Re: Self-selected literati bull*** SF



Gene Ward Smith wrote:
> Blake Hyde wrote:
>
> > I don't agree with many of Ringo's opinions he's expressed in other
> > threads. I don't like Joyce, but I do like many other Literary Writers.
> > I took a degree in literature, after all. However, I think I understand
> > what he's trying to say: he doesn't like the pessimistic (I don't think
> > nihilistic was the right word to use, because there is very little SF
> > that I would consider truly 'nihilistic') branch of speculative fiction.
> > Like 1984. Like Brave New World. Like Fahrenheit 451, or Do Androids
> > Dream of Electric Sheep?, or any of the dozens of other pessimistic
> > "futurist" novels.
>
> The earth invaded by slug-ugly aliens who proceed to eat us is
> optimistic?

It is optimistic, in a nihilistic kind of way. Let's get all the
independent-minded librul city dwellers eaten by nasty critters, and
the Strong Salt of the Earth will rise to their Rightful Place. Any
librul city-dwellers who want to survive are condemned to underground
slave/welfare pits, with military service as the only escape. At the
same time, weird alien bankers with long noses and shark's teeth
manipulate the entire universe for their own nefarious ends.
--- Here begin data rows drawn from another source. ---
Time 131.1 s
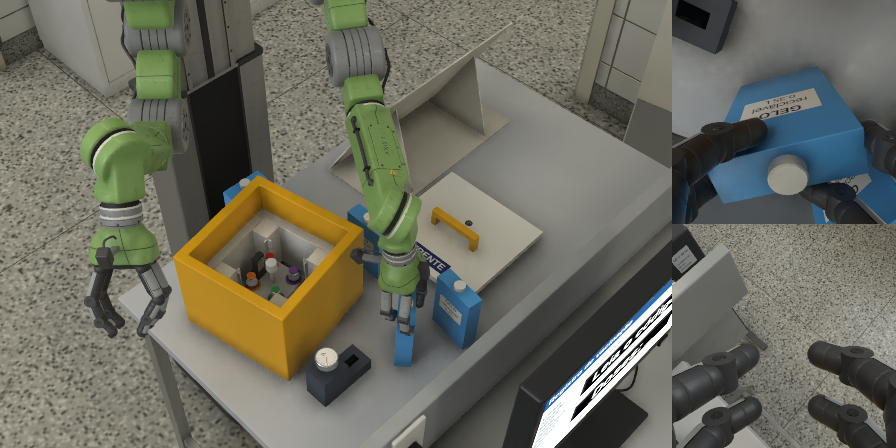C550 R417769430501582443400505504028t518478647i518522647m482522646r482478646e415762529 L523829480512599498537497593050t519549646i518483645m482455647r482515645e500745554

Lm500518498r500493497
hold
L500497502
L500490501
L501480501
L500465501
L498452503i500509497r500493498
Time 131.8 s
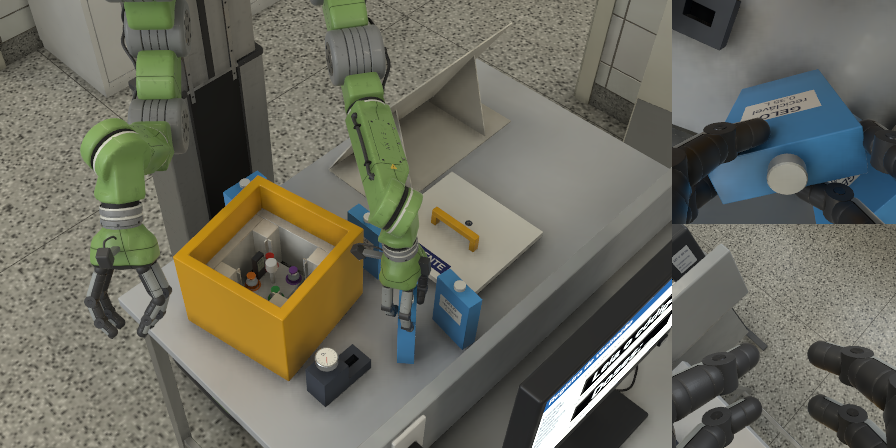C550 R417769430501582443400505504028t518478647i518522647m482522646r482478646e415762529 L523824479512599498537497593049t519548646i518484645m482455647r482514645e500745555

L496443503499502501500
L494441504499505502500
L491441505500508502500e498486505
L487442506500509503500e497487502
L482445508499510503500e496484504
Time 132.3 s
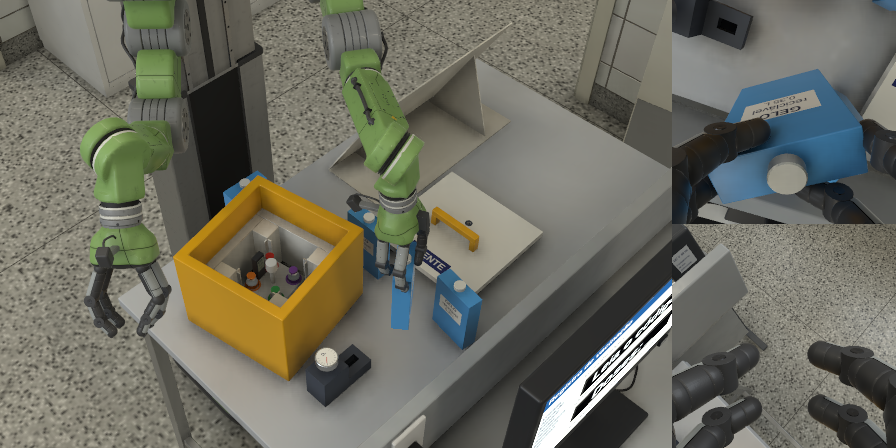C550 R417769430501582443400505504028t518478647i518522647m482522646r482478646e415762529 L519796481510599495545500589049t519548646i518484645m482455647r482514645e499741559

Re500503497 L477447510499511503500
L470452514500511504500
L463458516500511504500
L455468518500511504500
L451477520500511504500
But war porn can still make for good popcorn. (Bad for you, not
filling, but you keep going back for more.)

For the Connie Willis haters, I never thought of "Winnebagos" as
nihilistic. There's an unsubtle difference between nihilism and a
cautionary tale. And "Winnebagos" is one story in an extremely varied
mix of short stories. Very few stories in "Impossible Things" are as
pessimistic as Winnebagos. Most of the stories are optimistic, or
funny, or both.

For example: "Even the Queen" was written explicitly in response to
critical demands for "feminist writing". It is utterly hilarious. And
the story about survival of the fittest in the paleontology department
is an absolute classic.

.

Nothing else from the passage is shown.